(112) Oct 28/2013 – A Man of Sorrows

Monday Meditation

October 28, 2013

From the desk of Dr. A.J. Higgins

A Man of Sorrows

 He is . a man of sorrows and acquainted with grief.

Isaiah 53:3

Think of some of the sources of sorrow for the Lord Jesus as He moved here.

He was exposed to the presence of sin. We can scarcely measure what the very presence of sin meant to His holy sensitive soul. Remember that He loved righteousness with all His being. He hated lawlessness with an equal and opposite intensity. He must have grieved moment by moment as He lived in the company of men whose default position is self-centeredness. All was so opposed to all He was in Himself. He not only saw the acts of sin; He alone could see the thoughts and intents of the heart. Even when men did that which was morally “right,” He could still see the less than holy motives behind each act.
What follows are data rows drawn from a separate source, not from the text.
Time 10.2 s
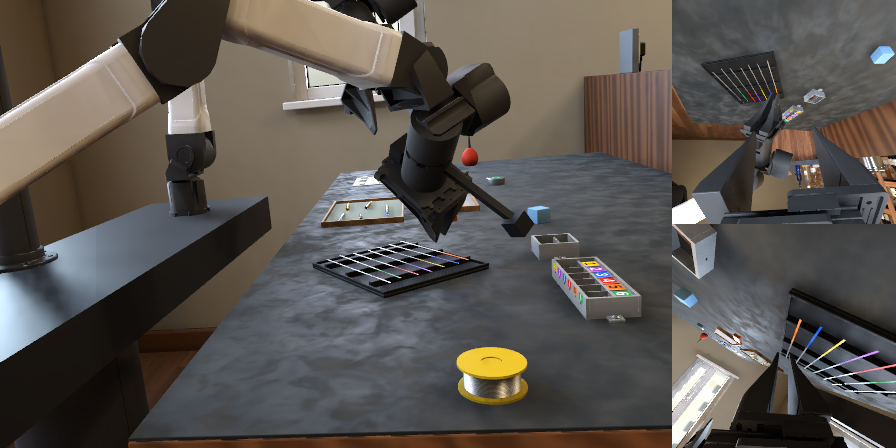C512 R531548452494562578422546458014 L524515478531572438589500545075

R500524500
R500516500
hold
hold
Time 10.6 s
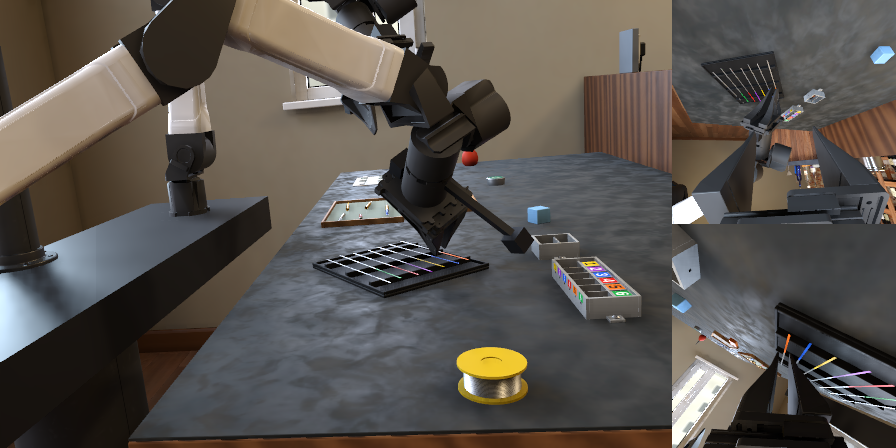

But he was also accused of the practice of sin. Men claimed at times that He was enabled by Beelzebub, that He was a liar, that He was breaking the law by allowing His disciples liberties on the Sabbath, that He was dishonoring God by healing on the Sabbaths, and other allegations. Finally, they tried to arraign Him before Pilate on the grounds that He was a perverter of the people. How His holy soul must have recoiled under such accusations.

His suffering had another dimension. He was physically and mentally abused because of the power of sin in the lives of others. “This is your hour and the power of darkness” He told them in the garden (Luke 22:53). All of the evil imagination of the human heart was given free rein to inflict on Christ whatever it could conjure up, aided by the fury of Satan himself. He felt every buffeting; He was sensitive to every stroke of the rod as it pushed the thorns down into His brow. Men vent their pain by epithets and curses at their tormentors. He was silent in His majesty. He felt it all – the spitting and the scorn; He felt the derision and the hatred. The power of sin in the human heart was fully displayed in the treatment he received.

Along with sorrows over the presence of sin, having been accused of the practice of sin, suffering under the power of sin in others, He knew infinite sorrow as He bore the penalty of sin upon the cross. The Word of God provides imagery for the cross – a flood, a pit, a storm, a sword, a darkness and a distance – but it does not tell us what is perhaps outside the realm of human language to describe. We do not know what form that suffering took and will never know its depths. But He suffered! He was a Man of Sorrows.

Consider:

1.  One of the chief goals of most human beings is to avoid sorrow. Yet He willingly came to be a Man of Sorrows.

2.  He was acquainted with grief. He did not experience grief as such in heaven; he came to become acquainted with it. A variant reading of Psalm 88:18 is “and darkness is mine acquaintance.” Consider the Lord Jesus becoming acquainted with these two things.